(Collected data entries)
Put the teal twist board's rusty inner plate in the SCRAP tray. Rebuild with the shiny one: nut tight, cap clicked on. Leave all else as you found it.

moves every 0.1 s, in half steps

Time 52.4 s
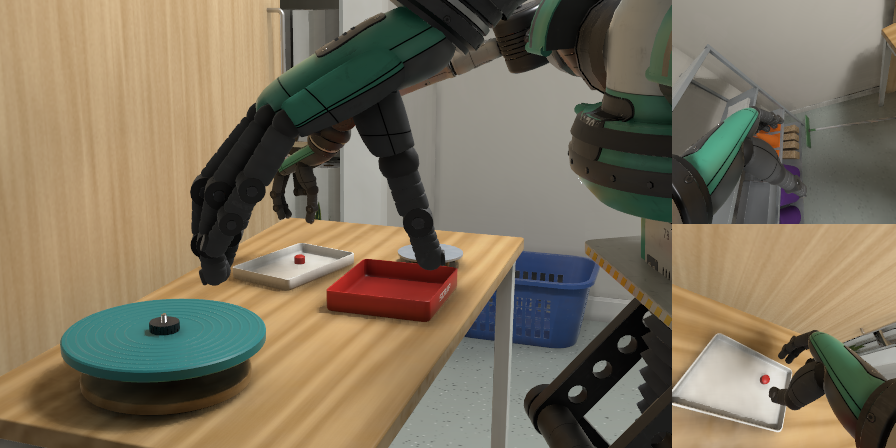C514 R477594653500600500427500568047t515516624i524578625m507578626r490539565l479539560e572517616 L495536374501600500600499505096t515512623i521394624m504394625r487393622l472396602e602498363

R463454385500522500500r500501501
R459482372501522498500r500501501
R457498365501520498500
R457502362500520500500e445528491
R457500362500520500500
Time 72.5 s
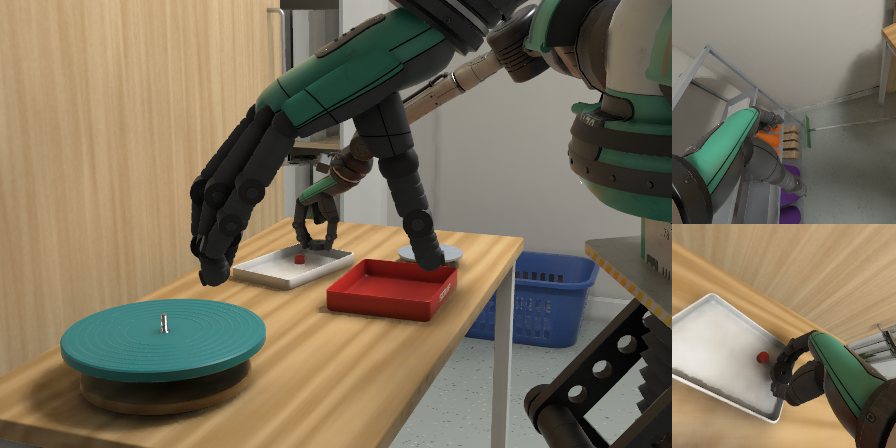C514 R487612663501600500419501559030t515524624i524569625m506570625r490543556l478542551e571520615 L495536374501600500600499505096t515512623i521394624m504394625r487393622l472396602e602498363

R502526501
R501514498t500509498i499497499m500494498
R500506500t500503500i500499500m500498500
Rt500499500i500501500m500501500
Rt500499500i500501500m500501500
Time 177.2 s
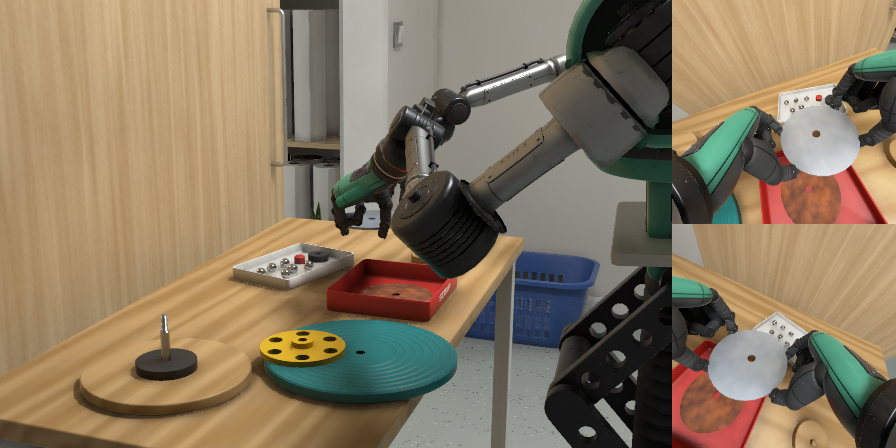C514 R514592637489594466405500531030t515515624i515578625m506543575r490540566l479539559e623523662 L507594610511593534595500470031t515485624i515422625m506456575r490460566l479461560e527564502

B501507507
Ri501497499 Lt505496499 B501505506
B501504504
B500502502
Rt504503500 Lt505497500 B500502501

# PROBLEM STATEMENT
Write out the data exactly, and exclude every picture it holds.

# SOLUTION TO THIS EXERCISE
Put the teal twist board's rusty inner plate in the SCRAP tray. Rebuild with the shiny one: nut tight, cap clicked on. Leave all else as you found it.

moves every 0.1 s, in half steps

Time 52.4 s
C514 R477594653500600500427500568047t515516624i524578625m507578626r490539565l479539560e572517616 L495536374501600500600499505096t515512623i521394624m504394625r487393622l472396602e602498363

R463454385500522500500r500501501
R459482372501522498500r500501501
R457498365501520498500
R457502362500520500500e445528491
R457500362500520500500
Time 72.5 s
C514 R487612663501600500419501559030t515524624i524569625m506570625r490543556l478542551e571520615 L495536374501600500600499505096t515512623i521394624m504394625r487393622l472396602e602498363

R502526501
R501514498t500509498i499497499m500494498
R500506500t500503500i500499500m500498500
Rt500499500i500501500m500501500
Rt500499500i500501500m500501500
Time 177.2 s
C514 R514592637489594466405500531030t515515624i515578625m506543575r490540566l479539559e623523662 L507594610511593534595500470031t515485624i515422625m506456575r490460566l479461560e527564502

B501507507
Ri501497499 Lt505496499 B501505506
B501504504
B500502502
Rt504503500 Lt505497500 B500502501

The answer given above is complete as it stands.